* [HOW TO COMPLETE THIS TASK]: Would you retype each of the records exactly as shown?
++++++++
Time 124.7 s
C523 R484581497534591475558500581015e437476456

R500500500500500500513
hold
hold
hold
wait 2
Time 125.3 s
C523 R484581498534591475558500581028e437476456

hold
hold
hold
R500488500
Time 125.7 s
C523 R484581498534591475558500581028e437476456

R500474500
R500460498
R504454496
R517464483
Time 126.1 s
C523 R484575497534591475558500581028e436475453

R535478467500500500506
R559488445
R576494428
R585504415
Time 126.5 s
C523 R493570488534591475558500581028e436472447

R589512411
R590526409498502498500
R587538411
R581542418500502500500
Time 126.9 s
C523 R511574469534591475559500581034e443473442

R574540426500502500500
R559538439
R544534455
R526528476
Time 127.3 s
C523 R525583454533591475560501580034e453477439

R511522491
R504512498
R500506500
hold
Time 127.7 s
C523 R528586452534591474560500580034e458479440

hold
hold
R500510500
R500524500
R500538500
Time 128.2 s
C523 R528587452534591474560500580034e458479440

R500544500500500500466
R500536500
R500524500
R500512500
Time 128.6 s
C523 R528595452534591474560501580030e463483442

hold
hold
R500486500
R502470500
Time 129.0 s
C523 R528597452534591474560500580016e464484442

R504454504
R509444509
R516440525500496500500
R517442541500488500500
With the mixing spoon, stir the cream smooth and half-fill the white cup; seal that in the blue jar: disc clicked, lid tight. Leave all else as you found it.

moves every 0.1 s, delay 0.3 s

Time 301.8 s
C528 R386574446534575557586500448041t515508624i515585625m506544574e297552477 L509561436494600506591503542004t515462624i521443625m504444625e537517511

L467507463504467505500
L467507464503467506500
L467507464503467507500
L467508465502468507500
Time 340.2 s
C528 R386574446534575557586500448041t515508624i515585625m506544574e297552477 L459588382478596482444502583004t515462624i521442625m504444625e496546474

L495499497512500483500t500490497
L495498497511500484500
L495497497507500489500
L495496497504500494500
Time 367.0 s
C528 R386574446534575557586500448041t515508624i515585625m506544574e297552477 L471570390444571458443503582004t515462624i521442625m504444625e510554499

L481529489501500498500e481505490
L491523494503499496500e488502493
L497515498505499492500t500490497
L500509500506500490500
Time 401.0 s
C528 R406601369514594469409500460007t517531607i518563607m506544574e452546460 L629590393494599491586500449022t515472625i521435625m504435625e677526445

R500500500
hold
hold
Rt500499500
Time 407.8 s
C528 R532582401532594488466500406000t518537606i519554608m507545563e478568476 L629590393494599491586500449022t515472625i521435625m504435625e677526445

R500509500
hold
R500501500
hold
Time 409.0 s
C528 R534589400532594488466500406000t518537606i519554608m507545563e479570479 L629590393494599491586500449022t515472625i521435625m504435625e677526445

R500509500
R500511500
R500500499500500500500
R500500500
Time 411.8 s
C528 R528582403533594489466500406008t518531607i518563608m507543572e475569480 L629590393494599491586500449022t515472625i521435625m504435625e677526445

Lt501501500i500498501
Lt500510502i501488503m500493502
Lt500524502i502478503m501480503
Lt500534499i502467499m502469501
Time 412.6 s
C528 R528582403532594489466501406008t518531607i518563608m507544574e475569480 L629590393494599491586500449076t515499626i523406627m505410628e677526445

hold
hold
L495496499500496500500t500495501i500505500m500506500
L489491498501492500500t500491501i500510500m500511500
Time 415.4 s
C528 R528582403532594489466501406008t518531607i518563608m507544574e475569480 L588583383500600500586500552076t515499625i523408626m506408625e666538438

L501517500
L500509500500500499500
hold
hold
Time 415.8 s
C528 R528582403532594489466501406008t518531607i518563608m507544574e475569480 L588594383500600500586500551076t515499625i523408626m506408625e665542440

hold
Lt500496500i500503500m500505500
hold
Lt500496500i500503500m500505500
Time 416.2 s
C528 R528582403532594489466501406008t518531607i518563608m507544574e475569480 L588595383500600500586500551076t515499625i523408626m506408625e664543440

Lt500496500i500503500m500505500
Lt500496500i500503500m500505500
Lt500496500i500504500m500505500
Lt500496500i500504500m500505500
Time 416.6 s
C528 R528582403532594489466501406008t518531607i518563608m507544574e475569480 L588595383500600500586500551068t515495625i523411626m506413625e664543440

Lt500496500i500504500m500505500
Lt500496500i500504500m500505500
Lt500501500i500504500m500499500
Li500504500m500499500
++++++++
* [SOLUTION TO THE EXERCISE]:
Time 124.7 s
C523 R484581497534591475558500581015e437476456

R500500500500500500513
hold
hold
hold
wait 2
Time 125.3 s
C523 R484581498534591475558500581028e437476456

hold
hold
hold
R500488500
Time 125.7 s
C523 R484581498534591475558500581028e437476456

R500474500
R500460498
R504454496
R517464483
Time 126.1 s
C523 R484575497534591475558500581028e436475453

R535478467500500500506
R559488445
R576494428
R585504415
Time 126.5 s
C523 R493570488534591475558500581028e436472447

R589512411
R590526409498502498500
R587538411
R581542418500502500500
Time 126.9 s
C523 R511574469534591475559500581034e443473442

R574540426500502500500
R559538439
R544534455
R526528476
Time 127.3 s
C523 R525583454533591475560501580034e453477439

R511522491
R504512498
R500506500
hold
Time 127.7 s
C523 R528586452534591474560500580034e458479440

hold
hold
R500510500
R500524500
R500538500
Time 128.2 s
C523 R528587452534591474560500580034e458479440

R500544500500500500466
R500536500
R500524500
R500512500
Time 128.6 s
C523 R528595452534591474560501580030e463483442

hold
hold
R500486500
R502470500
Time 129.0 s
C523 R528597452534591474560500580016e464484442

R504454504
R509444509
R516440525500496500500
R517442541500488500500
With the mixing spoon, stir the cream smooth and half-fill the white cup; seal that in the blue jar: disc clicked, lid tight. Leave all else as you found it.

moves every 0.1 s, delay 0.3 s

Time 301.8 s
C528 R386574446534575557586500448041t515508624i515585625m506544574e297552477 L509561436494600506591503542004t515462624i521443625m504444625e537517511

L467507463504467505500
L467507464503467506500
L467507464503467507500
L467508465502468507500
Time 340.2 s
C528 R386574446534575557586500448041t515508624i515585625m506544574e297552477 L459588382478596482444502583004t515462624i521442625m504444625e496546474

L495499497512500483500t500490497
L495498497511500484500
L495497497507500489500
L495496497504500494500
Time 367.0 s
C528 R386574446534575557586500448041t515508624i515585625m506544574e297552477 L471570390444571458443503582004t515462624i521442625m504444625e510554499

L481529489501500498500e481505490
L491523494503499496500e488502493
L497515498505499492500t500490497
L500509500506500490500
Time 401.0 s
C528 R406601369514594469409500460007t517531607i518563607m506544574e452546460 L629590393494599491586500449022t515472625i521435625m504435625e677526445

R500500500
hold
hold
Rt500499500
Time 407.8 s
C528 R532582401532594488466500406000t518537606i519554608m507545563e478568476 L629590393494599491586500449022t515472625i521435625m504435625e677526445

R500509500
hold
R500501500
hold
Time 409.0 s
C528 R534589400532594488466500406000t518537606i519554608m507545563e479570479 L629590393494599491586500449022t515472625i521435625m504435625e677526445

R500509500
R500511500
R500500499500500500500
R500500500
Time 411.8 s
C528 R528582403533594489466500406008t518531607i518563608m507543572e475569480 L629590393494599491586500449022t515472625i521435625m504435625e677526445

Lt501501500i500498501
Lt500510502i501488503m500493502
Lt500524502i502478503m501480503
Lt500534499i502467499m502469501
Time 412.6 s
C528 R528582403532594489466501406008t518531607i518563608m507544574e475569480 L629590393494599491586500449076t515499626i523406627m505410628e677526445

hold
hold
L495496499500496500500t500495501i500505500m500506500
L489491498501492500500t500491501i500510500m500511500
Time 415.4 s
C528 R528582403532594489466501406008t518531607i518563608m507544574e475569480 L588583383500600500586500552076t515499625i523408626m506408625e666538438

L501517500
L500509500500500499500
hold
hold
Time 415.8 s
C528 R528582403532594489466501406008t518531607i518563608m507544574e475569480 L588594383500600500586500551076t515499625i523408626m506408625e665542440

hold
Lt500496500i500503500m500505500
hold
Lt500496500i500503500m500505500
Time 416.2 s
C528 R528582403532594489466501406008t518531607i518563608m507544574e475569480 L588595383500600500586500551076t515499625i523408626m506408625e664543440

Lt500496500i500503500m500505500
Lt500496500i500503500m500505500
Lt500496500i500504500m500505500
Lt500496500i500504500m500505500
Time 416.6 s
C528 R528582403532594489466501406008t518531607i518563608m507544574e475569480 L588595383500600500586500551068t515495625i523411626m506413625e664543440

Lt500496500i500504500m500505500
Lt500496500i500504500m500505500
Lt500501500i500504500m500499500
Li500504500m500499500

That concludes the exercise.